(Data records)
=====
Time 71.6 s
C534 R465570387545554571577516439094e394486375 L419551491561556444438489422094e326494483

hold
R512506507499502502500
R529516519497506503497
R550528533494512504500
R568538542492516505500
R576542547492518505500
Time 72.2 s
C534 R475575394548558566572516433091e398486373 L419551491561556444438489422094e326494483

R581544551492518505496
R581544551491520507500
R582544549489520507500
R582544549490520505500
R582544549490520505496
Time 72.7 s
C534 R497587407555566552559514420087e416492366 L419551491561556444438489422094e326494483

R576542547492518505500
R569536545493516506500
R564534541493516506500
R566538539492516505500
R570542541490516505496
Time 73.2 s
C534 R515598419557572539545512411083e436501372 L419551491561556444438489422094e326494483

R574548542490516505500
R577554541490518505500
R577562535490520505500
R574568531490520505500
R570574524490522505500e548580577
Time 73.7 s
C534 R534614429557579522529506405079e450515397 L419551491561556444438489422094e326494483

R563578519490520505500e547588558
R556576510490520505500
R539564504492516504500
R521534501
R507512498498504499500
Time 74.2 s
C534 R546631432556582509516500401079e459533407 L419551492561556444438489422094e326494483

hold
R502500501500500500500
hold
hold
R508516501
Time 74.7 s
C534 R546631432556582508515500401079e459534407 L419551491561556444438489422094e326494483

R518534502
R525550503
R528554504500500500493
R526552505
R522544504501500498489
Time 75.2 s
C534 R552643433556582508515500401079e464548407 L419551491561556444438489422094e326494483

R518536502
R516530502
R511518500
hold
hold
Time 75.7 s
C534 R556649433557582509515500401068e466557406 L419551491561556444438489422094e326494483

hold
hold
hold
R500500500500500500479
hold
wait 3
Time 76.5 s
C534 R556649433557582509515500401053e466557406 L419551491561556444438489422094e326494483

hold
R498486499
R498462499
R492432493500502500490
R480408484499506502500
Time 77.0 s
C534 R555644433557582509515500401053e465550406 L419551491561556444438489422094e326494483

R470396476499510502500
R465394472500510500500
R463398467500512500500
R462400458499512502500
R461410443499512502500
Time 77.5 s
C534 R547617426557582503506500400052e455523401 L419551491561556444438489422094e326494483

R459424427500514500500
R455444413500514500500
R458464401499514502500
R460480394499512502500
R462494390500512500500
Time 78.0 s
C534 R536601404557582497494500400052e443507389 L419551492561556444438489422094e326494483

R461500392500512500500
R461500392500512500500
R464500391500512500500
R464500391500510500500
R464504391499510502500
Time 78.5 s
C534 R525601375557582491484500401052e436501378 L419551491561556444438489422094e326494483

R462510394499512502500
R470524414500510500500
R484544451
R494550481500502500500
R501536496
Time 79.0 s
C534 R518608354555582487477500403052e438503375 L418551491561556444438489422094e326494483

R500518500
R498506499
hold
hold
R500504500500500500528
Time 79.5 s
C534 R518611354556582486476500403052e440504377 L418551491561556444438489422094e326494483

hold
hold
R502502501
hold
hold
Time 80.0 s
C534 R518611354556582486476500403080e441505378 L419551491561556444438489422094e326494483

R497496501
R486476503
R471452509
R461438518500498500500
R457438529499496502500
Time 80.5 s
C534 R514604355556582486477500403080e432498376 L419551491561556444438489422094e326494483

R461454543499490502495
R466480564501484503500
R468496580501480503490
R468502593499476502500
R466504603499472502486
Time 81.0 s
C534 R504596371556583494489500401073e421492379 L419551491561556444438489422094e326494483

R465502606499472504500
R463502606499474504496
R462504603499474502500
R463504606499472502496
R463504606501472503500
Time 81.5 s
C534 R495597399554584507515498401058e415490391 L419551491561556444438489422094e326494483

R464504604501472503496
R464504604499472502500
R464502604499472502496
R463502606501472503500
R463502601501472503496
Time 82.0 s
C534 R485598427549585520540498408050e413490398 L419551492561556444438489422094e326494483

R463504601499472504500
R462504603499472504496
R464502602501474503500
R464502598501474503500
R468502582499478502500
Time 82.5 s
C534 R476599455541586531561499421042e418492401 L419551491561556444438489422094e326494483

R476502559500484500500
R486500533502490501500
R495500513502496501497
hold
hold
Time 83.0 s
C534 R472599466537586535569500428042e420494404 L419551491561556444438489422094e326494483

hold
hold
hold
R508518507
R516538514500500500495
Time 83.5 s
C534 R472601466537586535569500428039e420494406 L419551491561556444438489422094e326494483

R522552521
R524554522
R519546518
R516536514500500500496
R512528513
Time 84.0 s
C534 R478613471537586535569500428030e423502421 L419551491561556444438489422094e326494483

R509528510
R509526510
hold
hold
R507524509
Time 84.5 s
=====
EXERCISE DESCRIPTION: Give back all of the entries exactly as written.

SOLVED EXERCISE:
Time 71.6 s
C534 R465570387545554571577516439094e394486375 L419551491561556444438489422094e326494483

hold
R512506507499502502500
R529516519497506503497
R550528533494512504500
R568538542492516505500
R576542547492518505500
Time 72.2 s
C534 R475575394548558566572516433091e398486373 L419551491561556444438489422094e326494483

R581544551492518505496
R581544551491520507500
R582544549489520507500
R582544549490520505500
R582544549490520505496
Time 72.7 s
C534 R497587407555566552559514420087e416492366 L419551491561556444438489422094e326494483

R576542547492518505500
R569536545493516506500
R564534541493516506500
R566538539492516505500
R570542541490516505496
Time 73.2 s
C534 R515598419557572539545512411083e436501372 L419551491561556444438489422094e326494483

R574548542490516505500
R577554541490518505500
R577562535490520505500
R574568531490520505500
R570574524490522505500e548580577
Time 73.7 s
C534 R534614429557579522529506405079e450515397 L419551491561556444438489422094e326494483

R563578519490520505500e547588558
R556576510490520505500
R539564504492516504500
R521534501
R507512498498504499500
Time 74.2 s
C534 R546631432556582509516500401079e459533407 L419551492561556444438489422094e326494483

hold
R502500501500500500500
hold
hold
R508516501
Time 74.7 s
C534 R546631432556582508515500401079e459534407 L419551491561556444438489422094e326494483

R518534502
R525550503
R528554504500500500493
R526552505
R522544504501500498489
Time 75.2 s
C534 R552643433556582508515500401079e464548407 L419551491561556444438489422094e326494483

R518536502
R516530502
R511518500
hold
hold
Time 75.7 s
C534 R556649433557582509515500401068e466557406 L419551491561556444438489422094e326494483

hold
hold
hold
R500500500500500500479
hold
wait 3
Time 76.5 s
C534 R556649433557582509515500401053e466557406 L419551491561556444438489422094e326494483

hold
R498486499
R498462499
R492432493500502500490
R480408484499506502500
Time 77.0 s
C534 R555644433557582509515500401053e465550406 L419551491561556444438489422094e326494483

R470396476499510502500
R465394472500510500500
R463398467500512500500
R462400458499512502500
R461410443499512502500
Time 77.5 s
C534 R547617426557582503506500400052e455523401 L419551491561556444438489422094e326494483

R459424427500514500500
R455444413500514500500
R458464401499514502500
R460480394499512502500
R462494390500512500500
Time 78.0 s
C534 R536601404557582497494500400052e443507389 L419551492561556444438489422094e326494483

R461500392500512500500
R461500392500512500500
R464500391500512500500
R464500391500510500500
R464504391499510502500
Time 78.5 s
C534 R525601375557582491484500401052e436501378 L419551491561556444438489422094e326494483

R462510394499512502500
R470524414500510500500
R484544451
R494550481500502500500
R501536496
Time 79.0 s
C534 R518608354555582487477500403052e438503375 L418551491561556444438489422094e326494483

R500518500
R498506499
hold
hold
R500504500500500500528
Time 79.5 s
C534 R518611354556582486476500403052e440504377 L418551491561556444438489422094e326494483

hold
hold
R502502501
hold
hold
Time 80.0 s
C534 R518611354556582486476500403080e441505378 L419551491561556444438489422094e326494483

R497496501
R486476503
R471452509
R461438518500498500500
R457438529499496502500
Time 80.5 s
C534 R514604355556582486477500403080e432498376 L419551491561556444438489422094e326494483

R461454543499490502495
R466480564501484503500
R468496580501480503490
R468502593499476502500
R466504603499472502486
Time 81.0 s
C534 R504596371556583494489500401073e421492379 L419551491561556444438489422094e326494483

R465502606499472504500
R463502606499474504496
R462504603499474502500
R463504606499472502496
R463504606501472503500
Time 81.5 s
C534 R495597399554584507515498401058e415490391 L419551491561556444438489422094e326494483

R464504604501472503496
R464504604499472502500
R464502604499472502496
R463502606501472503500
R463502601501472503496
Time 82.0 s
C534 R485598427549585520540498408050e413490398 L419551492561556444438489422094e326494483

R463504601499472504500
R462504603499472504496
R464502602501474503500
R464502598501474503500
R468502582499478502500
Time 82.5 s
C534 R476599455541586531561499421042e418492401 L419551491561556444438489422094e326494483

R476502559500484500500
R486500533502490501500
R495500513502496501497
hold
hold
Time 83.0 s
C534 R472599466537586535569500428042e420494404 L419551491561556444438489422094e326494483

hold
hold
hold
R508518507
R516538514500500500495
Time 83.5 s
C534 R472601466537586535569500428039e420494406 L419551491561556444438489422094e326494483

R522552521
R524554522
R519546518
R516536514500500500496
R512528513
Time 84.0 s
C534 R478613471537586535569500428030e423502421 L419551491561556444438489422094e326494483

R509528510
R509526510
hold
hold
R507524509
Time 84.5 s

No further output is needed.